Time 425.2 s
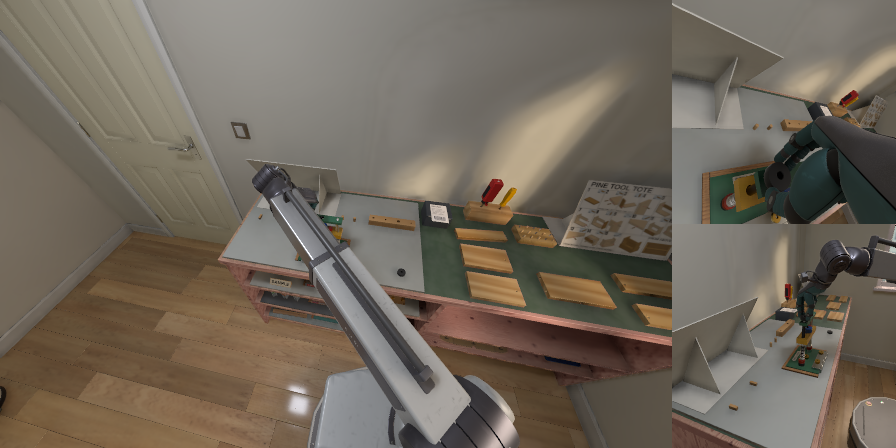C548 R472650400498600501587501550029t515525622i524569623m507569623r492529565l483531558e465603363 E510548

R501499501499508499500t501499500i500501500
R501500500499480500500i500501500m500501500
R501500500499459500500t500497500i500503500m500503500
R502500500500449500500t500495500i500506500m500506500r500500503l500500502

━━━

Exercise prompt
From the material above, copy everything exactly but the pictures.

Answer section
Time 425.2 s
C548 R472650400498600501587501550029t515525622i524569623m507569623r492529565l483531558e465603363 E510548

R501499501499508499500t501499500i500501500
R501500500499480500500i500501500m500501500
R501500500499459500500t500497500i500503500m500503500
R502500500500449500500t500495500i500506500m500506500r500500503l500500502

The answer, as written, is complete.